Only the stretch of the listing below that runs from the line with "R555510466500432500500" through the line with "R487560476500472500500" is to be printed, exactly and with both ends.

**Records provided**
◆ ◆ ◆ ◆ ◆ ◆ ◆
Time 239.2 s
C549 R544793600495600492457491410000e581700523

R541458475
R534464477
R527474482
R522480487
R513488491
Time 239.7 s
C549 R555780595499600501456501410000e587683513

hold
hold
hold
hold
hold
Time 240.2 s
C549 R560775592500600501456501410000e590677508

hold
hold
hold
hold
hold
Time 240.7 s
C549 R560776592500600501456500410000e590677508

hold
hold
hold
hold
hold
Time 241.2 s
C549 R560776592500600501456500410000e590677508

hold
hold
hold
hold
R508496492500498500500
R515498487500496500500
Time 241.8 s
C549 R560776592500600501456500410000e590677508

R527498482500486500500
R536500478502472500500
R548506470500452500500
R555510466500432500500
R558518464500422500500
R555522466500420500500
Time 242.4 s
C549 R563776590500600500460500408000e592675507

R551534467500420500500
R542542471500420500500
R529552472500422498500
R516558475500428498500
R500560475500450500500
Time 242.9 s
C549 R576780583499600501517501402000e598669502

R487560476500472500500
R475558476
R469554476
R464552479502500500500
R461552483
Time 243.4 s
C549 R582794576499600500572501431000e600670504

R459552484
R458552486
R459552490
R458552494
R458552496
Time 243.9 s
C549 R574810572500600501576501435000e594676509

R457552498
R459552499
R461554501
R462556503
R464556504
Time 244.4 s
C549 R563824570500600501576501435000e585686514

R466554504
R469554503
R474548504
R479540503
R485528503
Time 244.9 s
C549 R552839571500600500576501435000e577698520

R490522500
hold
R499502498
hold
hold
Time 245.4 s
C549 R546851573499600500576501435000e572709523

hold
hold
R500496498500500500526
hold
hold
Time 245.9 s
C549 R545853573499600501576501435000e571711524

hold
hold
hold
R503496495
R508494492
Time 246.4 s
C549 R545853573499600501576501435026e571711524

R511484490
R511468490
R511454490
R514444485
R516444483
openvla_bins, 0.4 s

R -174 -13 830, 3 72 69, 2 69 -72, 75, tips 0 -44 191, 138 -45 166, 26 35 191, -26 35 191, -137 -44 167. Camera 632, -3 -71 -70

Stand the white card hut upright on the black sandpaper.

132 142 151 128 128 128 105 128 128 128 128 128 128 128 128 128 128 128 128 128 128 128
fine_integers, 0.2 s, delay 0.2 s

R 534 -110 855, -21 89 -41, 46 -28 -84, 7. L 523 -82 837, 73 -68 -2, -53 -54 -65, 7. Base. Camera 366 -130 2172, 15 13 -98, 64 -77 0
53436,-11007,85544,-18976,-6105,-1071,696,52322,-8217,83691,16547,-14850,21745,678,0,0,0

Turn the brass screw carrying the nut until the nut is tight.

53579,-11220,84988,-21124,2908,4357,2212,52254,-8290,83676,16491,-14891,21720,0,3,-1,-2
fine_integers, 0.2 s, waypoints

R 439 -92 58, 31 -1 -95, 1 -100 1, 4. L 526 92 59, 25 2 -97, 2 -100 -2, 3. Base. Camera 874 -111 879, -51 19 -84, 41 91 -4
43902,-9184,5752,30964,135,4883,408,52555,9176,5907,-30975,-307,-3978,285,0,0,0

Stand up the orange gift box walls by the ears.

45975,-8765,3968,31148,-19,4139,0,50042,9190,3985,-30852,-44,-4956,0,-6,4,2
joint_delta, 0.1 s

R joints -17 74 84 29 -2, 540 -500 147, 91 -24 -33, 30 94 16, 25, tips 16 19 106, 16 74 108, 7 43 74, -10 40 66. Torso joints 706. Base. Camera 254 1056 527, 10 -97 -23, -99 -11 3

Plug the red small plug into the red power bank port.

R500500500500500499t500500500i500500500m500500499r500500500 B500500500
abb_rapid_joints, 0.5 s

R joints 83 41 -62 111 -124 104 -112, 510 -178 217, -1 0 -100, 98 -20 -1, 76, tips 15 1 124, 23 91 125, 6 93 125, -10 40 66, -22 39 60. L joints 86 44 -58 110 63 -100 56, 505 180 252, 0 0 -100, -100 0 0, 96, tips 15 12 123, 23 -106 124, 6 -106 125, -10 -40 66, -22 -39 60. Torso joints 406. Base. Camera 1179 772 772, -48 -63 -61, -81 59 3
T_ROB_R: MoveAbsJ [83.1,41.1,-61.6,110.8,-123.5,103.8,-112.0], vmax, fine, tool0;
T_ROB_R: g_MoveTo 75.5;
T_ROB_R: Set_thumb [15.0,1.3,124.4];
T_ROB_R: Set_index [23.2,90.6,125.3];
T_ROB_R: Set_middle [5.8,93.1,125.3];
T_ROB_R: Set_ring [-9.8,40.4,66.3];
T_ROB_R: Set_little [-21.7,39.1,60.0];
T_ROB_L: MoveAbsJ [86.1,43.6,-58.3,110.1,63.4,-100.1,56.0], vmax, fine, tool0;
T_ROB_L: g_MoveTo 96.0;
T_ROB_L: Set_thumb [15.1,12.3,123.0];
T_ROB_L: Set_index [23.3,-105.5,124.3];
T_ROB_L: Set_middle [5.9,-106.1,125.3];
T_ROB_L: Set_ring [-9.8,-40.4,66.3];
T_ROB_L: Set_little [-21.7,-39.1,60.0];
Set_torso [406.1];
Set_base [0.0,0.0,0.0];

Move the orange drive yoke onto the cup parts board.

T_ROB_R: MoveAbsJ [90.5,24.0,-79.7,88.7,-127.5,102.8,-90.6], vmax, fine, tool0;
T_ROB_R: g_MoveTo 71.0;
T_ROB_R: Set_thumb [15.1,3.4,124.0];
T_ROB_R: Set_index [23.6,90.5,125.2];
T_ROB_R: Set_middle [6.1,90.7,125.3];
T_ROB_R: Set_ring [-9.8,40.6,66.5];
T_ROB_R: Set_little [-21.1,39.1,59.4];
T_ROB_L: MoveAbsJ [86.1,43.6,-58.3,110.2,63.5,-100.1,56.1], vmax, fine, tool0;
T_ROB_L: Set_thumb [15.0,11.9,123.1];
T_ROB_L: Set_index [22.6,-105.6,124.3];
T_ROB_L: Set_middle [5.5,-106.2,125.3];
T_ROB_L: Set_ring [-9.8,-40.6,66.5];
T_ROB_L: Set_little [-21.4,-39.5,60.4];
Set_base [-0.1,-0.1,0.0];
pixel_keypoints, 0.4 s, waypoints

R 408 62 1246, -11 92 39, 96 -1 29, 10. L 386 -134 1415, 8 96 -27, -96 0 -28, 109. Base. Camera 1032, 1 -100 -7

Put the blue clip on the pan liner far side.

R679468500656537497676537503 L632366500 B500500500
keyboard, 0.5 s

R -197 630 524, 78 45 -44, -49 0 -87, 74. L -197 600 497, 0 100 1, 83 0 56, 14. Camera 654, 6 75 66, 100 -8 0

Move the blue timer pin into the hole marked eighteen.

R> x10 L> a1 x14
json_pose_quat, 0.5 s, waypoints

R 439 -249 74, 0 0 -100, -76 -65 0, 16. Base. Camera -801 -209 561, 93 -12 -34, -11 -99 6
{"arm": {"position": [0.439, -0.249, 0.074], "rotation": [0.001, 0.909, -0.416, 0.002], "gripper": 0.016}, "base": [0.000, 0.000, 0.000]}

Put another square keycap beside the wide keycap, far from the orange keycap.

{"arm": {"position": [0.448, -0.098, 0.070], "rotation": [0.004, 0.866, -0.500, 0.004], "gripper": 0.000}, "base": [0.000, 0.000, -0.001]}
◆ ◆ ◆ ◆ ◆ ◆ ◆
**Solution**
R555510466500432500500
R558518464500422500500
R555522466500420500500
Time 242.4 s
C549 R563776590500600500460500408000e592675507

R551534467500420500500
R542542471500420500500
R529552472500422498500
R516558475500428498500
R500560475500450500500
Time 242.9 s
C549 R576780583499600501517501402000e598669502

R487560476500472500500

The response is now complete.